What is a 'Range Accrual'

A range accrual, or range accrual note, is a type of financial derivative product where the earning, or accrual, of the coupon rate, depends on the value of an index. The index could be an interest rate, currency exchange rate, the price of a commodity or stock index. If the index value falls within a specified range, the coupon accrues or is credited, interest. If the index value falls outside the specified range, the coupon rate does not accumulate.

Other names include for this derivative include accretion bond index range note, corridor bond,  corridor note, range floater, and a fairway bond.

BREAKING DOWN 'Range Accrual'

The investor holding the range accrual security desires the index to stay within a specified range from the range accrual's issuance to its maturity. This strategy is a bet on stability or low volatility in the index market, as well as an investment in the note. Because, the cash flow is not guaranteed, the stated coupon rate is often higher. For investors believing the index market will not move as fast as, perhaps a yield curve, futures contango or geopolitical news might imply, it is a way to enhance the yield.

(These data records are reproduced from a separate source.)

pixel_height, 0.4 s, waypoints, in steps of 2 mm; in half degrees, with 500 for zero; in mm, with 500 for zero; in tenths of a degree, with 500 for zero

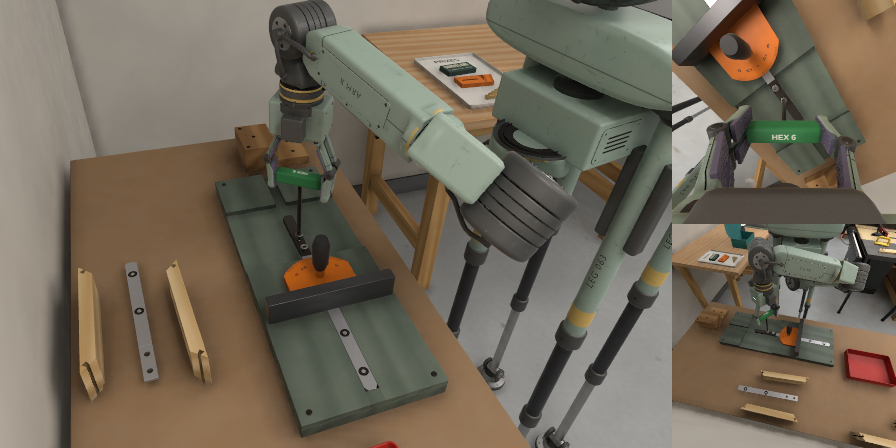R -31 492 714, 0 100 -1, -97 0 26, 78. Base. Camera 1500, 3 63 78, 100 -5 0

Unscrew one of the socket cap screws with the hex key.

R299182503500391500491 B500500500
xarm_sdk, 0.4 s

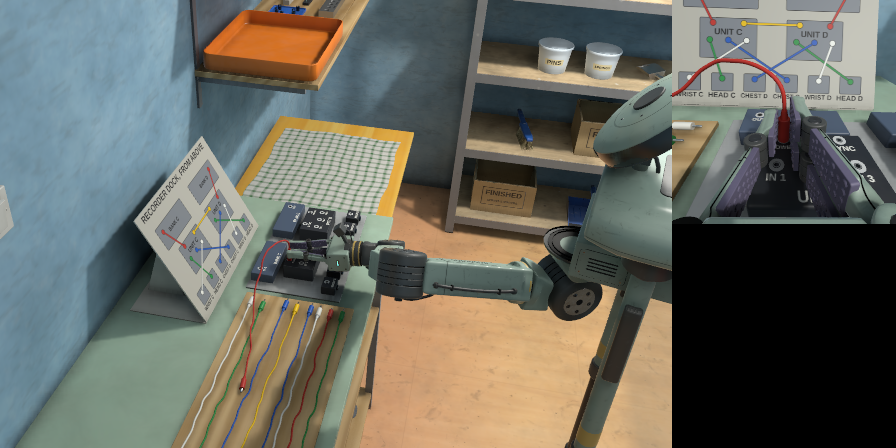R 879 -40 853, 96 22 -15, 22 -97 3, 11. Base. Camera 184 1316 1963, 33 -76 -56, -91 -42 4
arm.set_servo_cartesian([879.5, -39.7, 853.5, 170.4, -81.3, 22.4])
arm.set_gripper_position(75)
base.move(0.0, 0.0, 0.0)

Because it has a fixed coupon rate, a range accrual qualifies as fixed-income security, but realistically in name only. Another name for the coupon is a conditional coupon since its yield payment depends on another event or condition. The payment calculation timeframe is usually daily. Since actual interest payments can be zero for any given return calculation period, real income is not necessarily fixed. 

No official market exists for range accrual notes trading or valuation. Valuations become even trickier with range accruals which include call features and dual range accruals. A dual range accrual is one which uses two indexes, for example, based on an exchange rate and interest rate.

Calculating a Range Accrual

Range accrual notes start with the same calculations used on any fixed-income security, matched with the payment period. Payment periods may be monthly, semi-annually or annually. The inclusion a "yes or no" type of modifier is the main difference between the securities.

Let's say the investor holds a 3% coupon, one-year note with a monthly payout in January. The index base for the security is the price of crude oil trading in New York, with a range between $60.00 and 61.00 per barrel. Further, assume that crude oil traded in that price range for 15 of the 31 days of the month.

  • 3.00% * 15/31 * 1/12 = 0.121%

The interest payment made on February 1 would be 1.45% times the principal value divided by 12.

Repeat the calculation for all other months.

For February, payable on March 1, with the index within range for 20 days, it would be as follows:

  • 3.00% * 20/28 * 1/12 = 0.179%

Annualized monthly payments range from 0 to a maximum of 3.00%.